Dyeing multiple colors (not locks)
Similar to above, but not in a thin layer. You want it pretty packed. Make sure the pot is hot (near simmering) and you have acid in there. You can sprinkle dye on or dissolve and inject with a syringe. For best results, do one color at a time, wait a few minutes and let it set. Blues take the longest to set so start with that color if you're using it (or anything with blue in it). Once it looks like its set, add your next color. And so-on. Flip the wool over to make sure you get any white spots underneath.
Removing the wool
- Using tongs, remove wool from bath into bowl, holding it back to pour off liquid back in. Set aside.
- Put on your oven mitts and take inner pot to the nearest sink to dump out, rinse and repeat. Or just dump out and rinse if you're done for the day, or fill if you're gonna dye more tomorrow - then it'll be ready.
- Wait for the wool in the bowl to cool off.
- When the wool has cooled off, remove it, pour room temp water into the bowl, add a bit detergent (just a dribble), add your wool and gently swish your wool to rinse out. This will get rid of any trapped dye that didn't make it. Pull wool out and set aside in the sink, dump water out, fill bowl with fresh water, rinse wool. I do two rinses.

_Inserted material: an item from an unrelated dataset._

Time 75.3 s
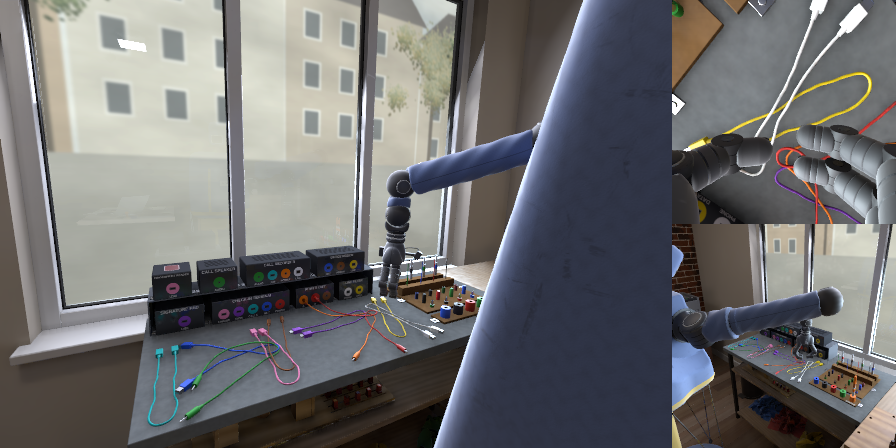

- Put your wool in a strainer/colander and let it drain.
- Once you're done, spread out a towel, spread the damp wool on the towel and roll it up. Squeeze/stand on towel to press more water out. Unroll and set the wool aside to dry. This speeds up the drying process.
And that's it! Simple enough, right? Plus, you'll feel productive even if the only other thing you did that day was browse Netflix or lost track of time on social media. Once you get the hang of it, you'll never need to worry about whether or not you have the right color for the job, or enough of it - you can always just dye some more.